Anche il mondo dell’arte non è rimasto immune. E il caso più recente di “uso improprio” di stampanti 3D arriva proprio da qui. Megumi Igarashi, artista 42enne conosciuta con il nome di Rokudenashiko (letteralmente “ragazza buona a nulla”), è stata arrestata sabato scorso con l’accusa di “oscenità”. Aveva inviato via mail il file con la scansione 3D della propria vagina a quanti tra i suoi fan avevano donato una somma di denaro per finanziare la costruzione di una delle sue opere più recenti: Manbo (o Pussy Boat), un kayak a forma di genitali femminili modellato sulla sua stessa vagina. La polizia ha fatto poi irruzione nello studio della donna e sequestrato decine di sue opere incentrate sul tema della sessualità femminile.

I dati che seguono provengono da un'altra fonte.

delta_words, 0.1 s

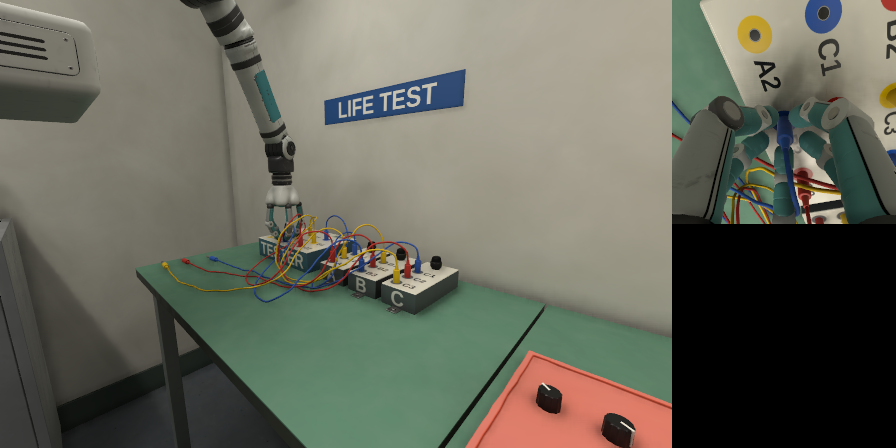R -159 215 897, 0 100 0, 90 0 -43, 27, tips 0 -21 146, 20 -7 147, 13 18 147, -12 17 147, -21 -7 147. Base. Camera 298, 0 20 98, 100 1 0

Ora Igarashi rischia una pena fino a due anni di carcere. Si è così acceso un dibattito sulla libertà di espressione e, ancora una volta, sull’emancipazione delle donne nella società giapponese contemporanea. Fino a prima del suo arresto, l’artista aveva dato vita a creazioni incentrate sull’organo sessuale femminile con l’obiettivo di “demistificarlo” agli occhi dei suoi connazionali. La vagina allora diventa una trincea, una collina su cui si erge una chiesa, una strada con bancarelle o ancora un’imbarcazione.
Se non proprio l’ “Origine del mondo”, nell’arte di Igarashi l’organo femminile, di quel mondo, diventa almeno parte integrante. Un messaggio forte, quello di Igarashi. In Giappone esistono festival tradizionali dedicati al pene e l’industria della pornografia – soprattutto quella ad uso e consumo maschile – è fiorente. Se si considera poi che il Giappone ha dichiarato illegale la pedopornografia solo poche settimane fa e continua a tollerarla in prodotti “di fantasia” come manga, anime e videogiochi, il quadro è completo. Secondo l’attivista Minori Kitahara, prima donna ad aprire un sex shop per sole donne a Tokyo, infatti, il caso dell’artista ha rivelato un’applicazione piuttosto estesa delle leggi contro l'”oscenità”. “Quella giapponese è una società dove coloro che provano a esprimere la sessualità femminile sono oppressi, mentre quella degli uomini è ampiamente tollerata”.